PRIVATE SCHOOL STUDENTS ALLOWED TO FINISH E-MODULES AHEAD OF TIME
THE FEDERATION of Associations of Private Schools Administrators said that private school students can advance their lessons and finish their e-modules ahead of time to avoid getting bored.
During the Department of Education’s stakeholders consultation on the Implementing Rules and Regulations of Republic Act 10665 or Open High School System Act on Wednesday, FAPSA President Eleazardo Kasilag and other officers asked DepEd Undersecretary Tonisito Umali if private schools students could be allowed to finish their modules ahead of time, since many students were reportedly doing it.
Umali let the DepEd Undersecretary for Instruction and Curriculum Diosdado San Antonio answer the question. San Antonio said he doesn’t see it as bad and told FAPSA that he’s okay with it.
Kasilag, together with Dr. Ray Adalem and Dr. Sining Kotah, the group’s vice president for program and vice president for administration, welcomed the positive response.

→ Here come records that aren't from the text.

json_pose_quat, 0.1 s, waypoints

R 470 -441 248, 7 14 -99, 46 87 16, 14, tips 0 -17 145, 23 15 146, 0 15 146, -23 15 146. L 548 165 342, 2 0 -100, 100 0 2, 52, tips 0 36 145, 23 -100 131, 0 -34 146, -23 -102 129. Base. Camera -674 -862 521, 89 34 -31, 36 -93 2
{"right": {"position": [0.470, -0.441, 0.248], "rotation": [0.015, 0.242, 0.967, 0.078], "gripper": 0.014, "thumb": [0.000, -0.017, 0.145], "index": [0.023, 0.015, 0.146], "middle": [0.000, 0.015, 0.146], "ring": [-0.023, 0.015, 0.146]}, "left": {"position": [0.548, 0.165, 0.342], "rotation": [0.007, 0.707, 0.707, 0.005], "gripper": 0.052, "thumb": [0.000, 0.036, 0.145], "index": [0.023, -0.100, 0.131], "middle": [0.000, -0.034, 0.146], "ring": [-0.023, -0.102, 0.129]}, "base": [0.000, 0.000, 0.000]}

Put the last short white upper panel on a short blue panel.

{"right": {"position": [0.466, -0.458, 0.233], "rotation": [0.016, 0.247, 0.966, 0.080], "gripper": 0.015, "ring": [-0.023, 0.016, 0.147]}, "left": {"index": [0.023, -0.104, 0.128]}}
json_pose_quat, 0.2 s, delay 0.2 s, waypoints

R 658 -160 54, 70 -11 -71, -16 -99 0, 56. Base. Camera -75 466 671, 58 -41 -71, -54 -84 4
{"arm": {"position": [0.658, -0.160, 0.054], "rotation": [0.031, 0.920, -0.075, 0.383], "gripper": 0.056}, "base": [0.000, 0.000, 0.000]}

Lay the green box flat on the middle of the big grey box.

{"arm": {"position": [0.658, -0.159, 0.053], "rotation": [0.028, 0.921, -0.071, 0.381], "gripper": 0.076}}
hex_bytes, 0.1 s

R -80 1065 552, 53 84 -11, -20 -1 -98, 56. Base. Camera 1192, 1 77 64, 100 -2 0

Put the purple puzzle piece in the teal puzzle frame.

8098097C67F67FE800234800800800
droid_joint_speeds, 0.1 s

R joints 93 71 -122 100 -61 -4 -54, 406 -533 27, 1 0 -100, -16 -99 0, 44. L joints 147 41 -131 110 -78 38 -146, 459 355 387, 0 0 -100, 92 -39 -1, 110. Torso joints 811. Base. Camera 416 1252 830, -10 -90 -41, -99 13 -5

“The students get bored if the modules do not progress as fast as the students absorb the lessons. There are diligent students who wish to get advance sessions and since the entire e-book is at their disposal, some students have finished the second quarter lessons much faster by some months than during the regular school year. These students claim boredom, if they are told to review in order to wait for the scheduled regular discussions. During the pandemic and they could not go anywhere, the e-book has become the only source of positive time waster,” Kasilag said.
The virtual consultation on the RA 10665, intended as a 2-hour session, lasted an entire day. DepEd officials and stakeholders spent the day deliberating and scrutinizing the 46 sections of the IRR draft.